Il progetto ha poi dedicato un'attenzione particolare ai bambini, già durante la gravidanza delle madri. Grazie all'adesione di 800 volontarie sarà possibile indagare nel tempo gli effetti dell'esposizione ambientale, determinata dalla residenza in una certa area, sulla salute dei nascituri. 

"I primi mille giorni di vita - spiega Fabio Cibella, epidemiologo Irib-Cnr - sono ormai considerati una finestra temporale straordinariamente importante per lo sviluppo del bambino e vengono calcolati non dalla nascita ma già a partire dal concepimento". Anche in questo ambito i biomarcatori sono una fonte preziosa di informazioni e possono essere studiati a partire da matrici biologiche raccolte in modo non invasivo, come capelli, sangue e urine, ma anche il sangue cordonale. "Il nostro è uno studio longitudinale: si differenzia da quelli di tipo trasversale che fotografano una certa situazione ed è invece in grado di monitorare nel tempo tutti gli effetti che si possono manifestare a distanza di anni dalla nascita, non solo in età pediatrica ma anche in adolescenza e durante l'età adulta", aggiunge Cibella. 
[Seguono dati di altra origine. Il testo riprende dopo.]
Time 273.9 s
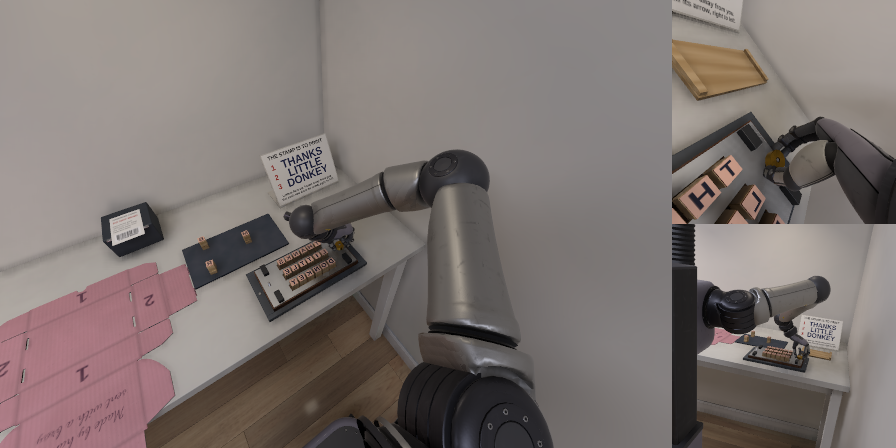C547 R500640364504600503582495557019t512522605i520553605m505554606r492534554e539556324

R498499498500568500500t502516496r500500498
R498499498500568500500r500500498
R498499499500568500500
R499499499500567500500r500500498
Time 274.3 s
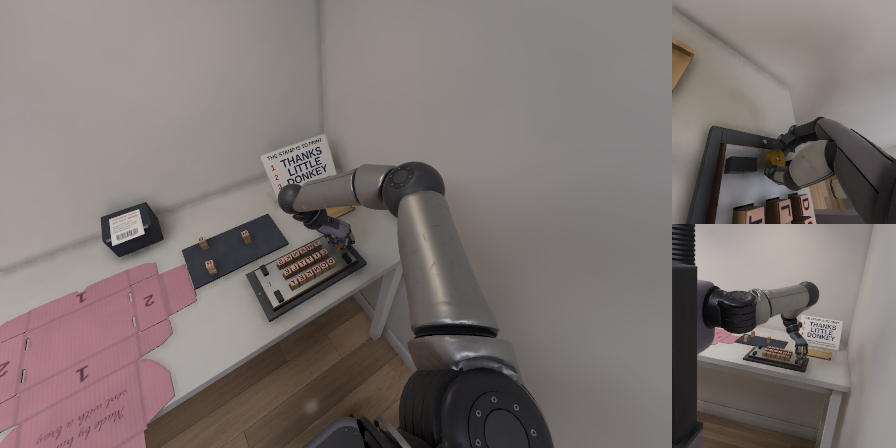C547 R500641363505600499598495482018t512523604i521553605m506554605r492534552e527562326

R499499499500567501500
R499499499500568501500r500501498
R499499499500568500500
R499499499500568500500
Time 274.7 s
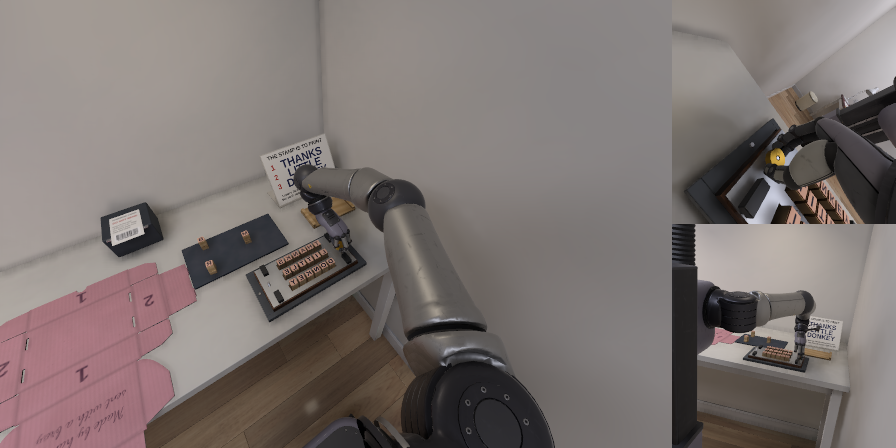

La biomatematica negli studi sull'inquinamento

Come ricordano gli autori del volume la pandemia da SARS-CoV-2 ha mostrato come la modellizzazione matematica sia ormai diventata "uno strumento essenziale nell’avanzamento delle conoscenze in qualsiasi campo della scienza" e questa disciplina ha un ruolo importante anche nello studio delle dinamiche legate all'inquinamento. "La matematica è la regina ma anche la serva delle altre scienze", dice Andrea De Gaetano, biomatematico Irib-Cnr. "Il nostro mestiere è quello di permettere ai colleghi specialisti di campo non solo di trarre conclusioni, attraverso la statistica, a partire dati che rilevano, ma anche di collegare tutti i risultati e di fare delle previsioni affidabili che possano servire da guida anche per i decisori politici". Alcuni esempi in cui la modellistica matematica è stata utilizzata nel lavoro svolto in Cisas riguardano la distribuzione del mercurio nell’acqua della baia di Augusta o la quantificazione del mercurio nella carne dei pesci.
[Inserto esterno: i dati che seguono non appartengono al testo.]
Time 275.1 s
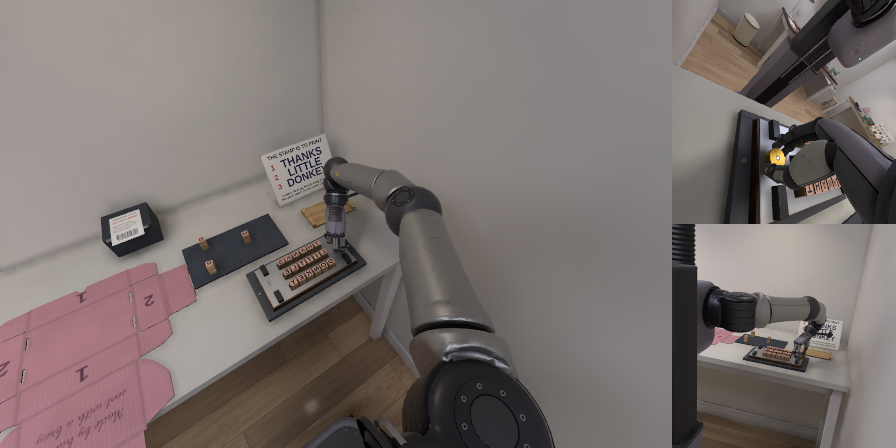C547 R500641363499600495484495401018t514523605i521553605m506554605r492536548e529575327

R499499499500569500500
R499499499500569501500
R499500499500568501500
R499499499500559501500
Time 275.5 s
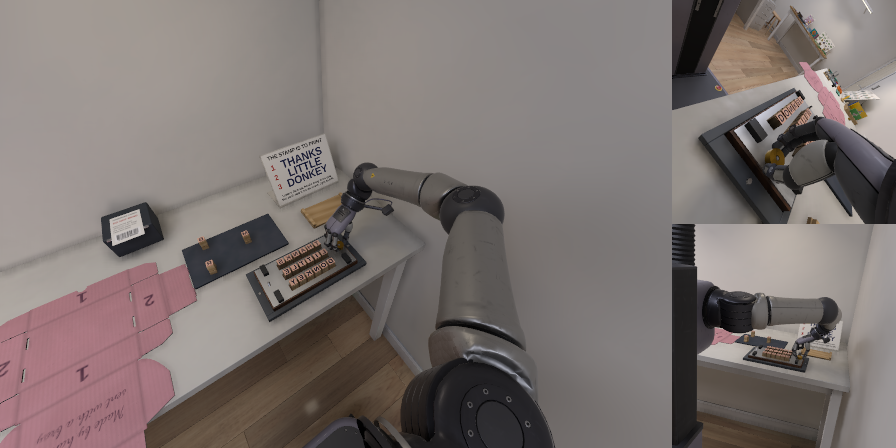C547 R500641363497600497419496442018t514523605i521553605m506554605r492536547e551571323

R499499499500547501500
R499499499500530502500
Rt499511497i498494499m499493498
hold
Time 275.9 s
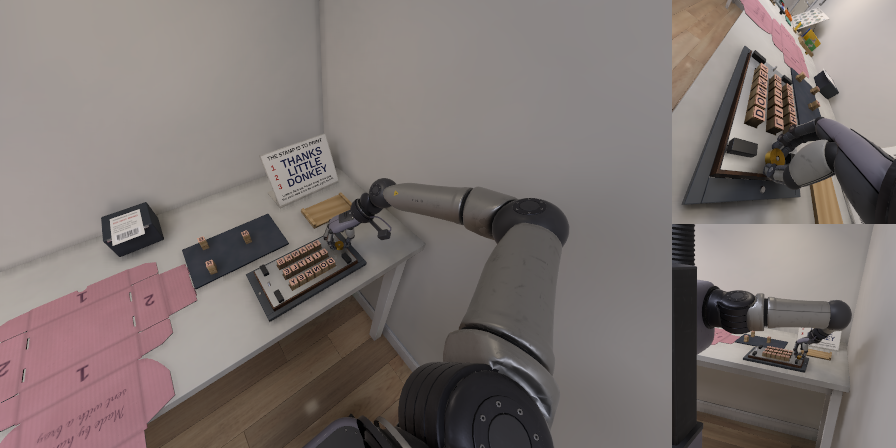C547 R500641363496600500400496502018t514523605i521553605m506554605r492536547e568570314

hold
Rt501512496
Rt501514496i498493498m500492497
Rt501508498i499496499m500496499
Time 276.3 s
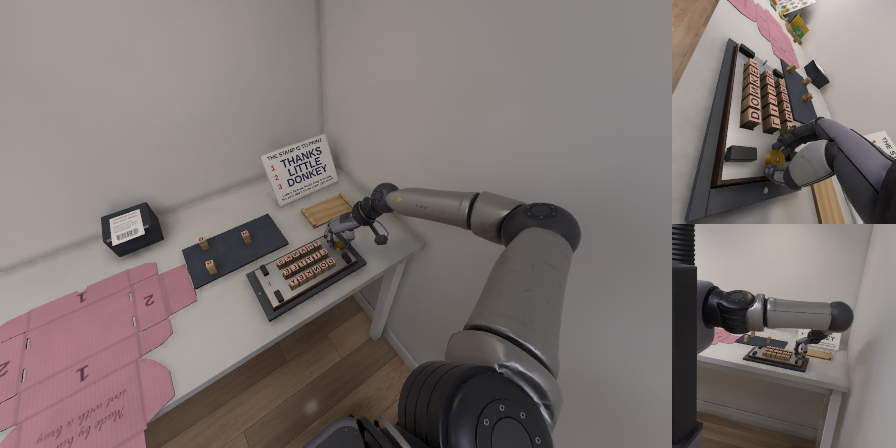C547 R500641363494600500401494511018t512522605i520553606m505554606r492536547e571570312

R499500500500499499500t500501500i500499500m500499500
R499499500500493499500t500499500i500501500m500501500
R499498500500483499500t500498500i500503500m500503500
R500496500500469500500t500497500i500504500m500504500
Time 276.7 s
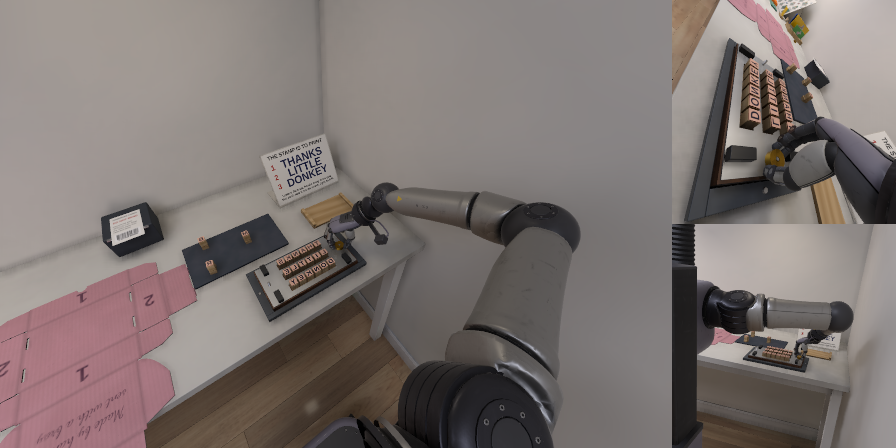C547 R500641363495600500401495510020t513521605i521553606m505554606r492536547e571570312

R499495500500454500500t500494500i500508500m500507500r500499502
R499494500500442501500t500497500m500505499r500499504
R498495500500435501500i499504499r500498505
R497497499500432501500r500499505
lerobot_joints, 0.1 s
La comunicazione del rischio nei siti inquinanti

"Quando si affronta il tema ambiente e salute la complessità diventa strutturale e non è da sola in gioco la dimensione scientifica, ma il fatto che essa sia immersa nelle decisioni e sia calata nella dinamica sociale e politica" scrive Liliana Cori, comunicatrice dell'Istituto di fisiologia clinica del Cnr, nel capitolo che il libro dedica alle riflessioni sul coinvolgimento dei cittadini e sulla partecipazione pubblica. "Ci siamo sentiti in dovere come ricercatori di alzare il livello di conoscenza della comunità e abbiamo presentato il lavoro in diverse occasioni di incontro pubblico, man mano che avevamo i risultati. Inoltre abbiamo portato avanti attività molto articolate e approfondite con il mondo delle scuole", aggiunge Cori. 
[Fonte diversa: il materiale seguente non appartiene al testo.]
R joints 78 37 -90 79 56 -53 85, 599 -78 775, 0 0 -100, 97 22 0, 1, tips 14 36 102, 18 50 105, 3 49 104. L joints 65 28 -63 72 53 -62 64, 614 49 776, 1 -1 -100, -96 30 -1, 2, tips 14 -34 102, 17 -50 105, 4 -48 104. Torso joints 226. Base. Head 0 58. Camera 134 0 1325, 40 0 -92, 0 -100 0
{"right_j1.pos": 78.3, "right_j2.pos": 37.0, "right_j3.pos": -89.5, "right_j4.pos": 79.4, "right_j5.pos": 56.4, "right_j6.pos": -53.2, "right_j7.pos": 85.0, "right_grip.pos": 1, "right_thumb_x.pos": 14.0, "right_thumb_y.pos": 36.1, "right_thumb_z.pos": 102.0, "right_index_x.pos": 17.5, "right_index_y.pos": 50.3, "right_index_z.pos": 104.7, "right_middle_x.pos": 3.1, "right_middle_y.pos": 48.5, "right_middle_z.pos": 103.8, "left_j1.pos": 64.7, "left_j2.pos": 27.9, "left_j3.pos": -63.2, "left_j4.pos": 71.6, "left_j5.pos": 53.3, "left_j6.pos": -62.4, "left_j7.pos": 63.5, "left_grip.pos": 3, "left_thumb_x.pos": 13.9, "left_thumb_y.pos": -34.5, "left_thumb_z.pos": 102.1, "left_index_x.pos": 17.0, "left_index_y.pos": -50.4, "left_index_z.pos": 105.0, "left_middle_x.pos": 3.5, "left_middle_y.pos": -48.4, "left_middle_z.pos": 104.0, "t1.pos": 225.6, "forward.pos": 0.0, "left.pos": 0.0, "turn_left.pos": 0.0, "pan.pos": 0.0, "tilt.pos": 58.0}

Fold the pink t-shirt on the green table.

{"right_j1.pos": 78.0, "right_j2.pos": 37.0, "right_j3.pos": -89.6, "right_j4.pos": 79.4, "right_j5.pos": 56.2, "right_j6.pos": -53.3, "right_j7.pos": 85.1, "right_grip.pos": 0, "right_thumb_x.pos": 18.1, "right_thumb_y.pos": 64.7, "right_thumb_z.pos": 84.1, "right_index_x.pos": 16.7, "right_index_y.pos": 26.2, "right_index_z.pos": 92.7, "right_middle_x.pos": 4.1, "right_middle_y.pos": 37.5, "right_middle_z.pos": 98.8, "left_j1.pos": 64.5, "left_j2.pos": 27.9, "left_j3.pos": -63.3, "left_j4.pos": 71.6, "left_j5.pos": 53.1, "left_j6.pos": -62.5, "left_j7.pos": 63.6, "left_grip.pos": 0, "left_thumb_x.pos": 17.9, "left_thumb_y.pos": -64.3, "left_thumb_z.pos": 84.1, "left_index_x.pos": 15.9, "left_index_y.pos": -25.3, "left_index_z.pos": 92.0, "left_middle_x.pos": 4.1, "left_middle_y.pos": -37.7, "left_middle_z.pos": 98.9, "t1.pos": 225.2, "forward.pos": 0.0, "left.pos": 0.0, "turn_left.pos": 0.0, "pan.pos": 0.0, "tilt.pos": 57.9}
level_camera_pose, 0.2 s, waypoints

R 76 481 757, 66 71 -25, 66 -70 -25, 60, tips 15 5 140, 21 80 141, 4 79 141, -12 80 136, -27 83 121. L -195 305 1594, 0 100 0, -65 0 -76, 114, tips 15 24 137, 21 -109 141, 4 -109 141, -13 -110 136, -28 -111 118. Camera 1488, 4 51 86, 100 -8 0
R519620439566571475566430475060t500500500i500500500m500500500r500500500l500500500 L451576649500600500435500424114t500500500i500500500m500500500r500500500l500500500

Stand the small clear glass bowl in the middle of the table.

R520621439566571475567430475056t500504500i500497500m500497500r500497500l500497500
"Per portare avanti la sostenibilità serve un coinvolgimento costante delle persone che vivono sul territorio. E' importante che agiscano in prima persona e controllino quello che succede. Mi fa piacere ricordare che ad Augusta c'è una sensibilità ambientale particolare ed è stato realizzato un progetto pilota di  monitoraggio di cattivi odori attraverso una app: i cittadini possono partecipare a questa iniziativa e, dopo un certo numero di segnalazioni, l’agenzia per l’Ambiente va a controllare il tipo di emissioni odorigene per capire se ci sono dei pericoli".

Un cambio di passo da realizzare 

"Rispetto al passato - conclude l'epidemiologo Fabrizio Bianchi - ci sono più informazioni, evidenze scientifiche e consapevolezza: tutto questo deve essere raccolto. Sappiamo molto di più non solo del danno che si continua a fare se queste operazioni di rigenerazione non vengono effettuate ma anche del beneficio che si può ottenere se si fanno le bonifiche nel modo corretto e una parte del mondo imprenditoriale deve investire in questa direzione".